As we move through the visual narrative, a number of photographs depict unconventional scenes of childcare, as the husband, a cisgender man, playfully tries on female outfits in the quiet intimacy of his home. In the image simply titled “Guys”, Chetrit’s husband appears in a white tulle dress awkwardly posing next to a leopard-print loveseat, while their son makes a similar movement as they both look into the camera. In another black and white photo, the husband stands in a long black ruffled skirt with a leather bondage top, casually feeding his son seated in his high chair while looking straight into the camera; his fetish-inspired outfit is also complemented by four spiky fire pokers hanging on the wall behind him. These and other pictures freely mix their references, blending visual humor and the absurd, along with high fashion, gender roles, and the domestic environment of the kitchen.
In another provocatively sexy image titled “Seated Portrait, 2019”, Chetrit appears lying on the legs of her husband, he is nude apart from glasses; her pregnant belly is on top of his erect penis while both of them stare into the camera as she hold the trigger. Images like this carefully staged photograph plays with (and challenges) the symbols and norms of white middle-class heterosexual family life. The book ends with a small portrait of Chetrit’s husband holding their son. This intimate and gentle photograph captures them as they are, and the caption this time contains their names “Denis and Roman”.

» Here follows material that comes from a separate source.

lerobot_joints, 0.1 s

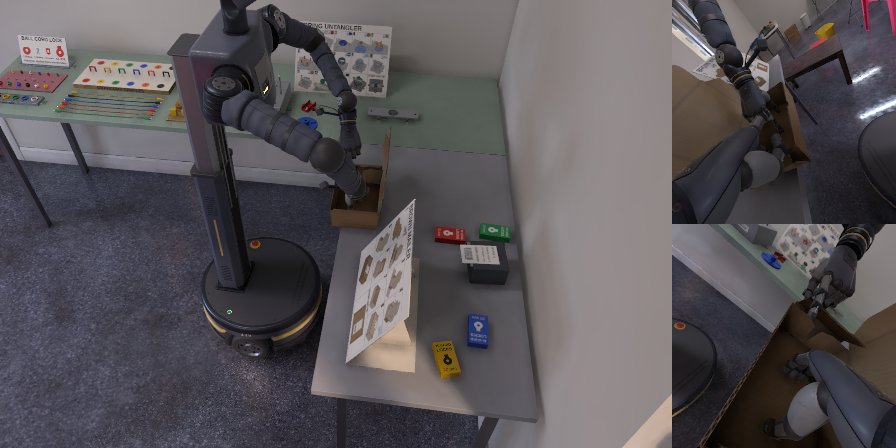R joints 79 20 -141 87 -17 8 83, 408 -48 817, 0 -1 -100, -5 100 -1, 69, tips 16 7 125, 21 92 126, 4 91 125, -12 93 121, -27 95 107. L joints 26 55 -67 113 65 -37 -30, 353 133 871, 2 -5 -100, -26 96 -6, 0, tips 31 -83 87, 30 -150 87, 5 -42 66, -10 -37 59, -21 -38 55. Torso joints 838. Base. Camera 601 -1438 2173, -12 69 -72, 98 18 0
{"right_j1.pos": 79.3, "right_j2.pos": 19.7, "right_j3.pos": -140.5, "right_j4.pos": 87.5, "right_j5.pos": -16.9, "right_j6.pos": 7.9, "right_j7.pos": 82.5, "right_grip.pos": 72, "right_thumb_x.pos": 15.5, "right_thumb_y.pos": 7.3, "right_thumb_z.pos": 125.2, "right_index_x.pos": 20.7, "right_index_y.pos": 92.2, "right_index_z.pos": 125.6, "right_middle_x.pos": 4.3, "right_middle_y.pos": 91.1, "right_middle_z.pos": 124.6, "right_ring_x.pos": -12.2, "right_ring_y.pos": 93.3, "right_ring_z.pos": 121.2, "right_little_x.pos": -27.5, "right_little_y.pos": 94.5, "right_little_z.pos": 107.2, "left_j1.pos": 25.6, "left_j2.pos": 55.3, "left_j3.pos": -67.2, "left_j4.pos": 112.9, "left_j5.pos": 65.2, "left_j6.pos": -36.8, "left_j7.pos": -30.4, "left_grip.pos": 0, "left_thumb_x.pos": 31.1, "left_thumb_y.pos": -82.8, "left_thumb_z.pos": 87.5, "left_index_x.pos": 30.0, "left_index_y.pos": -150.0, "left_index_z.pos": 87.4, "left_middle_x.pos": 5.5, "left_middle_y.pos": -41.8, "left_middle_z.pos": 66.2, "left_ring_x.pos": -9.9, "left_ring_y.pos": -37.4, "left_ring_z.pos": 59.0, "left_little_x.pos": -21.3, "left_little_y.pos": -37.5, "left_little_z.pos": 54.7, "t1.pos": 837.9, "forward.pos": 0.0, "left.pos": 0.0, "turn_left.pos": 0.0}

JOKE is simple and functional as a photobook, without any elaborate design elements, focusing all of its attention on Chetrit’s portraits. As she combines eroticism, fashion, sex, intimacy, parenting, and her own artistic career into one visual narrative, Chetrit also offers a wryly playful commentary on motherhood, recognizing the choices and tradeoffs women have to make. In this way, Chetrit is cementing her place as an important voice reframing the female gaze and the politics of looking.
Collector’s POV: Talia Chetrit is represented by Kauffman Repetto in New York/Milan (here), Hannah Hoffman Gallery in Los Angeles (here), and Sies + Höke Gallery in Düsseldorf (here). Her work has not consistently found its way to the secondary markets, so gallery retail likely remains the best option for those collectors interested in following up.